Twenty minutes later, Polly and I are safe in my friends’ flat, drinking a cup of tea. Polly is telling them that she is so proud of me. She thought I would never leave him. We all laugh. My marriage is over!
The next morning, I wake early and text Lorna to pick us up. Polly is awake and whispering about how flat the pillows are, adding hers is like tissue paper. We dress and go to the bottom of the road, where Lorna has arranged to pick us up. When she arrives I tell her that I want to go pick up my car, because he is not keeping it. Lorna reluctantly drives me to the house. I look through the window and realise that he hasn’t gone home either. I go to the car and tell Polly and Lorna we should go in and let out the dogs. I pick up my car keys and tell Lorna to help me pack up my clothes. Polly has gone to her room to get what she can carry.
Ten minutes later, Roger arrives. He looks like crap and tells me we need to talk. I decline his offer and tell him I am going up my father’s house. I need a few days to think about what I want to do.
As
I enter the bedroom, I notice that Lorna is packing my clothes in record time. Roger comments, “It doesn’t look like it’s only for a couple of days.” Lorna acknowledges him with a nod and carries on packing. I look into my wardrobe: she has stripped it bear and hasn’t left so much as a thong! I am impressed and try not to laugh. She goes upstairs and helps Polly. I can see that Roger is getting flustered, and I call to them and tell them we are leaving now. They take the hint and come downstairs with pillows and boxes.
As we leave, I look at Lorna and comment, “Argh, what about the dogs?”
She replies, “Where the fuck are we going to put them?” I turn and look at our cars. She has filled them to the brim. We burst out laughing.

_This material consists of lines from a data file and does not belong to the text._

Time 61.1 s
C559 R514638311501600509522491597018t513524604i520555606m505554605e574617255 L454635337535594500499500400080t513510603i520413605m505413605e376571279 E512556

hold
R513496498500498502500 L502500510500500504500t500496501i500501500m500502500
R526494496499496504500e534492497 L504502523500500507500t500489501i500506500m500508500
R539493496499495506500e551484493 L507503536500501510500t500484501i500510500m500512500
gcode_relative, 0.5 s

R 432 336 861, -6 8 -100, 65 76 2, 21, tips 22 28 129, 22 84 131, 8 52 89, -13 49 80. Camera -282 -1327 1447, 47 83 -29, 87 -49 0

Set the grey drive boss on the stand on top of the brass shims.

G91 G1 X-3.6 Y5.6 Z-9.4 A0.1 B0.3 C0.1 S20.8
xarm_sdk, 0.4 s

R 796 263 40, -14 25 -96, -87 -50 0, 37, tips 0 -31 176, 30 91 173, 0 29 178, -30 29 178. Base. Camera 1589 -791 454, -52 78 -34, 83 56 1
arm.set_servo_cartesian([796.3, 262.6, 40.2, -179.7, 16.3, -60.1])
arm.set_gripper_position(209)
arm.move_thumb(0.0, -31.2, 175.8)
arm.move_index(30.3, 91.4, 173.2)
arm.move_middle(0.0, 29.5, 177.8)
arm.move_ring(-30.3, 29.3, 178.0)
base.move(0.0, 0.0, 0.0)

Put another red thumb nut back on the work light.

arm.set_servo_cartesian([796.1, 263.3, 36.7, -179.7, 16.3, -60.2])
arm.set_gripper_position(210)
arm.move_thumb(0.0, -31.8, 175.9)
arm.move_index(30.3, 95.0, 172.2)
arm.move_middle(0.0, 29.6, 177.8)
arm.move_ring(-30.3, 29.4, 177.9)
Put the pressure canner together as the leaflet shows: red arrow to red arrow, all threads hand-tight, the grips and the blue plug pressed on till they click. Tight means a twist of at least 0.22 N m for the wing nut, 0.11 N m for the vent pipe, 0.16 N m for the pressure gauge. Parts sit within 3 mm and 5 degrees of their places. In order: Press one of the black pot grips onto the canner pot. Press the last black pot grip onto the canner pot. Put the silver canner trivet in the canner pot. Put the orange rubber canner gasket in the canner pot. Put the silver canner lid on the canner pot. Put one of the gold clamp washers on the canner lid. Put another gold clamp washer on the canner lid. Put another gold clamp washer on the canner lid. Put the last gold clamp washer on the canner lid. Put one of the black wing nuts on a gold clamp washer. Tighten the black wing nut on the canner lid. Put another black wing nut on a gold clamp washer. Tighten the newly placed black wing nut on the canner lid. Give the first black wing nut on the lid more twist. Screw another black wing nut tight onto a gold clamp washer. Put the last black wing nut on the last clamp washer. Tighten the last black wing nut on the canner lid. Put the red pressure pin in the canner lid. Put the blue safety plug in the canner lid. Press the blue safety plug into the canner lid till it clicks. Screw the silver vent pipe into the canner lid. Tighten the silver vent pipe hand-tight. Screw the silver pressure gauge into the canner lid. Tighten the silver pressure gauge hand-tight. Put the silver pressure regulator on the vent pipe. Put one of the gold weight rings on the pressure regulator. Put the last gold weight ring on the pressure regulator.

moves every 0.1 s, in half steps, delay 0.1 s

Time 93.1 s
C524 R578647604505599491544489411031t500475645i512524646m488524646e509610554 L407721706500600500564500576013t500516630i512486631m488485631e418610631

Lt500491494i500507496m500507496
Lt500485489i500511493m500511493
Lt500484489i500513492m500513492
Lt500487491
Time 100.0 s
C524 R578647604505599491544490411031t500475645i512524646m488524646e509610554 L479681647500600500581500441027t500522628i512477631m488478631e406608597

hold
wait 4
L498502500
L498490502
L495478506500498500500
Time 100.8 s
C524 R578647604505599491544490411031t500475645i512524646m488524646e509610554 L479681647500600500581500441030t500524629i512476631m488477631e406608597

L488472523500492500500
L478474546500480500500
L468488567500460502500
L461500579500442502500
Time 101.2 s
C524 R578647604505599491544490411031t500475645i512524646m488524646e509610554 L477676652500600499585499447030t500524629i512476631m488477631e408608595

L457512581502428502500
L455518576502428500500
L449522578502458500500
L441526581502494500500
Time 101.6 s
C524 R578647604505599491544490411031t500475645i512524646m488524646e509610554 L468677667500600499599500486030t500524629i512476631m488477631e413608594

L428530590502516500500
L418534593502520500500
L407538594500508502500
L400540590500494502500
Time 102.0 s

Roger is coming up the steps and shouting that we need to talk. We decide it’s time to get in the cars and leave.
A Fresh Start
When we get to Dad’s, we empty the cars, and Lorna heads home. I break the news to Sophie and Andy. They laugh about the day’s events and offer to help me unpack. I tell Sophie, “It feels like the stress has been lifted from my shoulders.” I have a day off tomorrow and intend to have the first lie-in I’ve had in years!
The children are happy. I am relieved it is all over and that we are a proper family again. Friday nights become our cinema night. We have takeaway and a film, and it is great, like the old days. I have my family back.